Quizás la nueva ley antitabaco no sea la única causante del problema y que obligará a muchas empresas a cerrar la persiana por siempre, pero lo que no cabe duda, que es la gota que colma el vaso y ha enfrascado a muchas empresas del sector hostelero a sumarse a otros sectores que generaban el mayor número de empleo y ahora generar el mayor número de parados.

El paro sigue enquistado y sigue creciendo, sin medidas sobre la mesa que dejen entrever algo de luz al final de túnel de esta crisis que estamos abstraídos una inmensa mayoría. La reforma laboral del gobierno no vislumbra ningún brote verde en el horizonte, es más, la previsión del gobierno es que no se conseguirá atajar la sangrante lista del paro.

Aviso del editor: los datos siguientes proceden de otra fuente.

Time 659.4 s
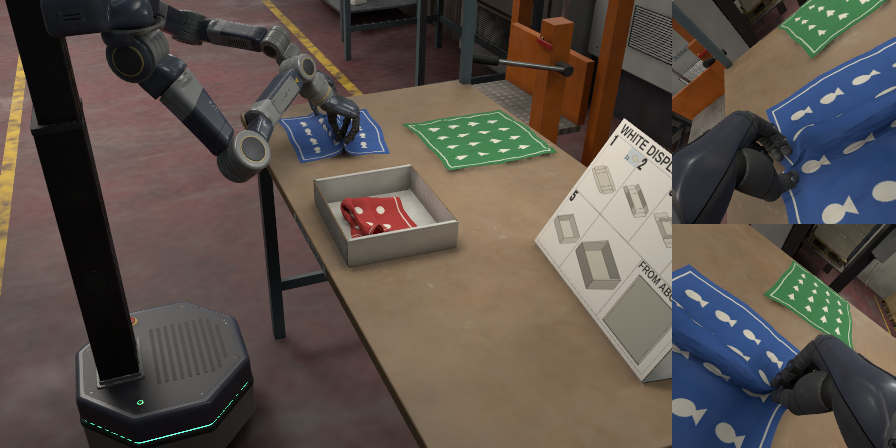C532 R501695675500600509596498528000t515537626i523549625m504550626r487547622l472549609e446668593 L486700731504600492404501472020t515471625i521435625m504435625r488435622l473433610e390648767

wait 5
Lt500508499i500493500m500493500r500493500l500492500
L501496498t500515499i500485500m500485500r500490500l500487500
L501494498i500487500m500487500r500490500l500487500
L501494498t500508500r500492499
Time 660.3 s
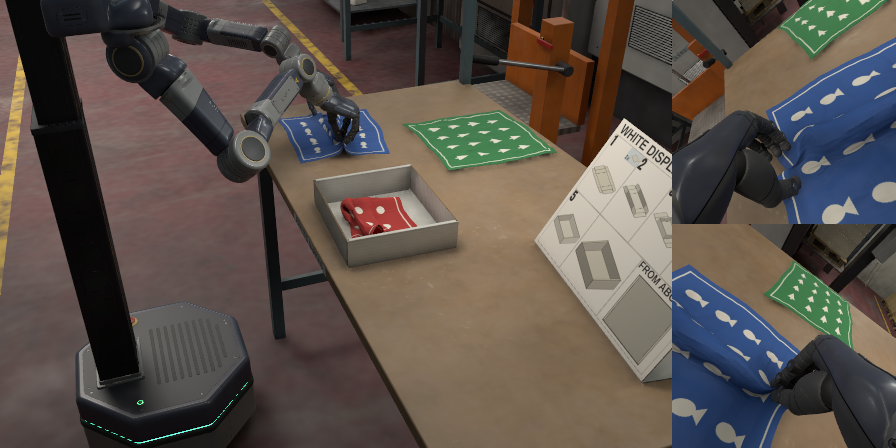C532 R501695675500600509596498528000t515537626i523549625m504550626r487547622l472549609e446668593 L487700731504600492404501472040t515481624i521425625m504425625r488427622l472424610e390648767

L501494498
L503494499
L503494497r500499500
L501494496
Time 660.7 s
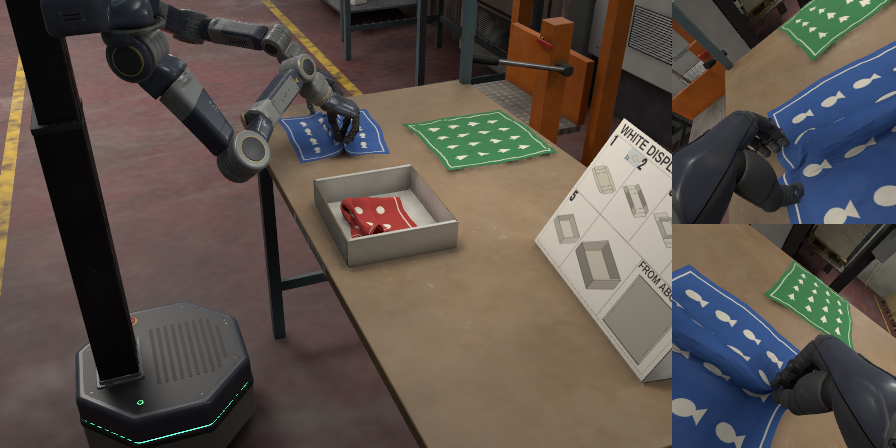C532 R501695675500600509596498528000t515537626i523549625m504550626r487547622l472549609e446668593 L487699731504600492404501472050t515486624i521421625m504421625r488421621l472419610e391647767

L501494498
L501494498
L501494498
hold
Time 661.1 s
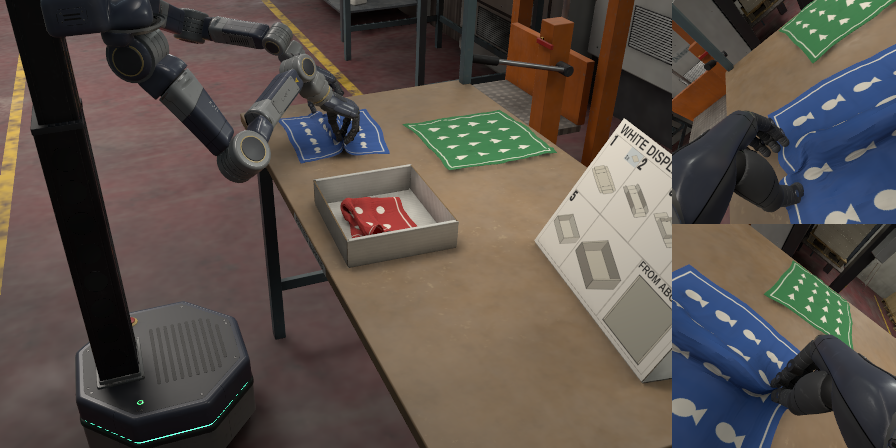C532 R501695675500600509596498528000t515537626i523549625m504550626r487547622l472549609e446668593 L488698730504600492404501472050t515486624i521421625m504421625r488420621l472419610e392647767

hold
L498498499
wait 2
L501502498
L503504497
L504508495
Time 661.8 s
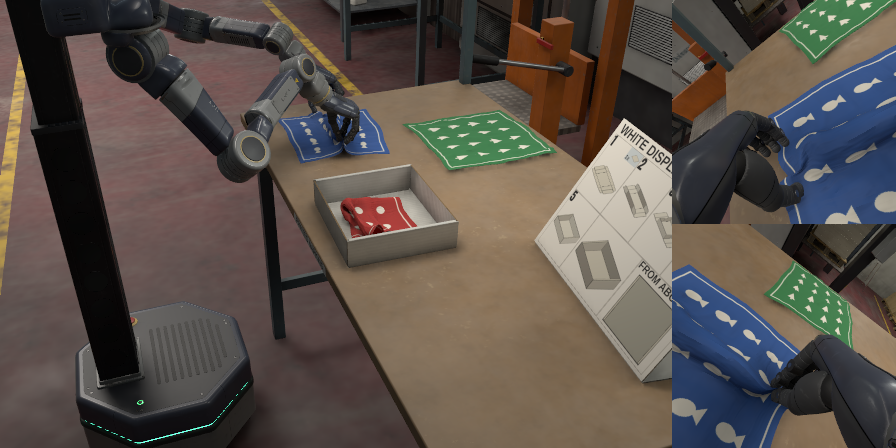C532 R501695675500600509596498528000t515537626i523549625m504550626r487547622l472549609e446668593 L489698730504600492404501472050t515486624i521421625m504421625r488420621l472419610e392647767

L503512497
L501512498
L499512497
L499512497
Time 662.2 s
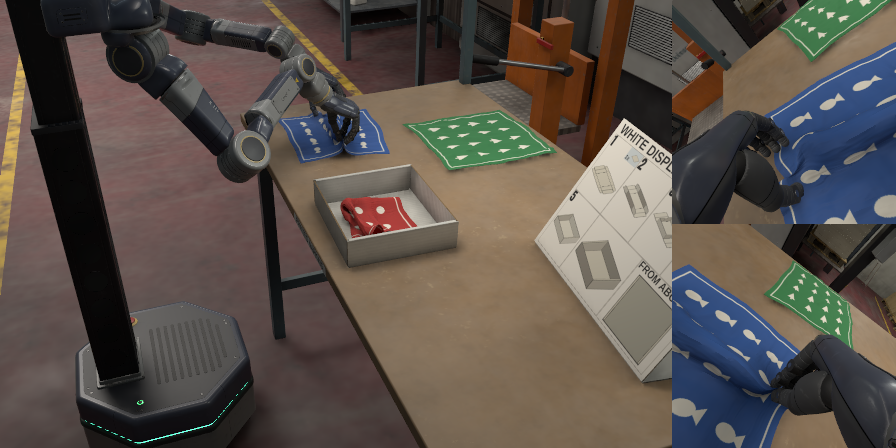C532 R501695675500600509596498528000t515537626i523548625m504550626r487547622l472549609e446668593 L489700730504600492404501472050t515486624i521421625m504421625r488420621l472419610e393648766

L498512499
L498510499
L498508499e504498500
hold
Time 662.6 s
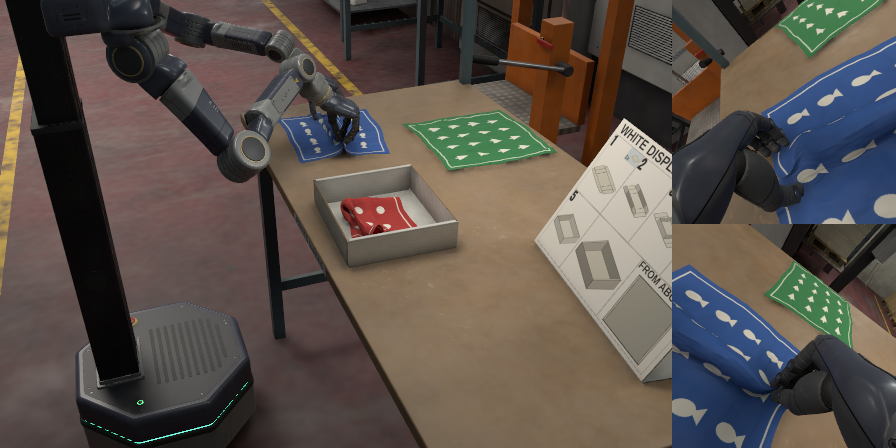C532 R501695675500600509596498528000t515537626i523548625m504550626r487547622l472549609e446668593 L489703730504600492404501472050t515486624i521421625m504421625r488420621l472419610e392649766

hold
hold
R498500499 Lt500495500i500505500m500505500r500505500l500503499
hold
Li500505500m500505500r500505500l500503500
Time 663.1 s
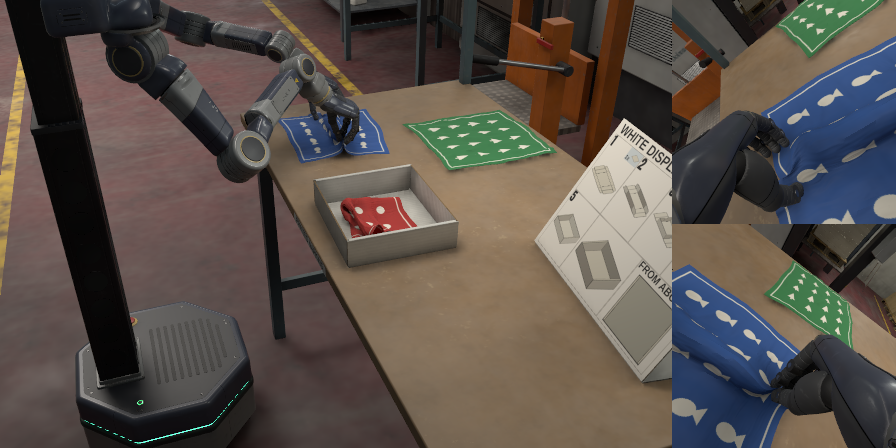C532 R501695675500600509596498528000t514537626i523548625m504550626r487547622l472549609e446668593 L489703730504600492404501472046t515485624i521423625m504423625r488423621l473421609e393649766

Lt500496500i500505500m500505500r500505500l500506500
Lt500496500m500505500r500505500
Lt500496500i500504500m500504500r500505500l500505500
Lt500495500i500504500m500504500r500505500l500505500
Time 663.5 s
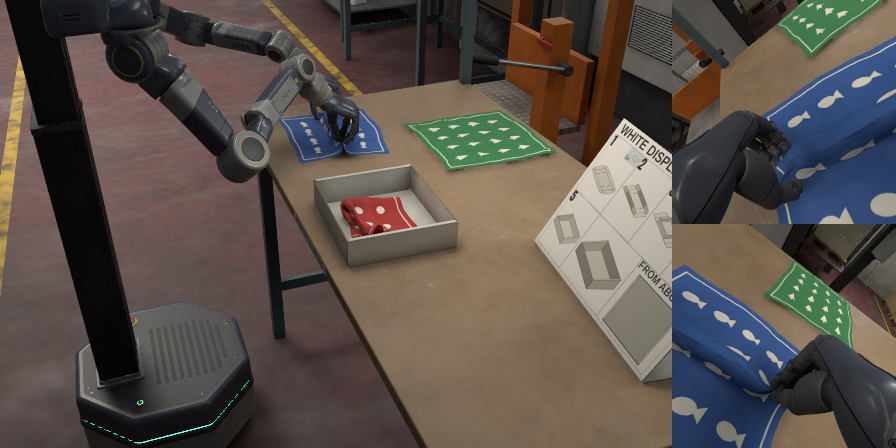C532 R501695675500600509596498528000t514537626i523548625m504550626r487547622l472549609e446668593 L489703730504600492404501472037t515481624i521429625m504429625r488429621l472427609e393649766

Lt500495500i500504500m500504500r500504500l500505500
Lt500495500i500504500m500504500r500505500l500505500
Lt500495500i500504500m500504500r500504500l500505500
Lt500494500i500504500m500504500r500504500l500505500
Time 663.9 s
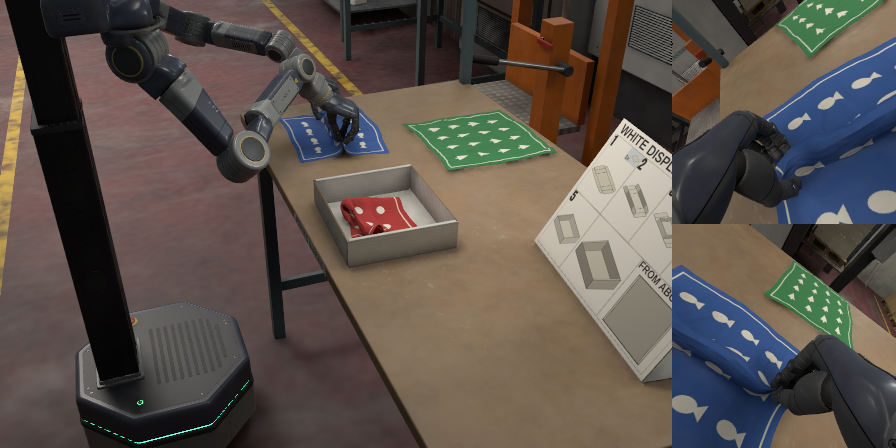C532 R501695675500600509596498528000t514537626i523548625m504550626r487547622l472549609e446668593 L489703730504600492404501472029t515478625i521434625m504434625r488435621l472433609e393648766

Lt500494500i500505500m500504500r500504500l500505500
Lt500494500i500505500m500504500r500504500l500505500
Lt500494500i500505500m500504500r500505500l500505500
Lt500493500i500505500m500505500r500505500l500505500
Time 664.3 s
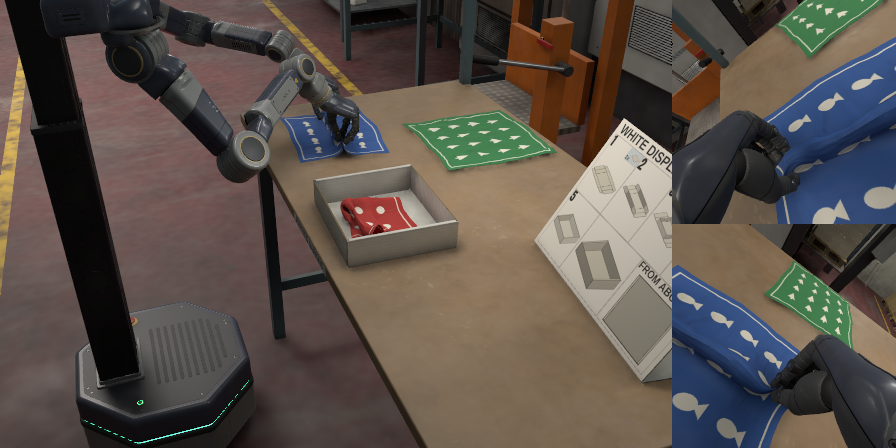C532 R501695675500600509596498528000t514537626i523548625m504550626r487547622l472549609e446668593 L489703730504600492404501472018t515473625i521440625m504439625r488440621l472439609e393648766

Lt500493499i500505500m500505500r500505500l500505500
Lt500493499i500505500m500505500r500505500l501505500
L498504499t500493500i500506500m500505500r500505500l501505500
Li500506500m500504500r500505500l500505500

Por otra parte, se están adoptando medidas para atajar el déficit del Estado y muy pocas, o casi ninguna en favorecer la inversión y creación de puesto de trabajo, o simplemente atajar la herida y fomentar medidas que permitan mantener los puestos de trabajo de muchas pequeñas y medianas empresas, ya no solo del sector de la hostelería, sino del comercio en general.

No se puede soportar ni un mes más que se siga destruyendo empleo en España, no podemos permitir reducir el déficit si cada vez son menos los que cotizan y contribuyen con el Estado, y más los que dependen del cobijo del Estado.

De no actuar de inmediato y priorizar la creación y mantenimiento del empleo, comprometerse con reducciones a empresas que necesiten menos presión fiscal para garantizar los puestos de trabajo, en los próximos gobiernos tendrán que verse obligados a recortar las prestaciones sociales o seguir endeudándose, por lo que la reducción del déficit será una pizca más difícil y lenta.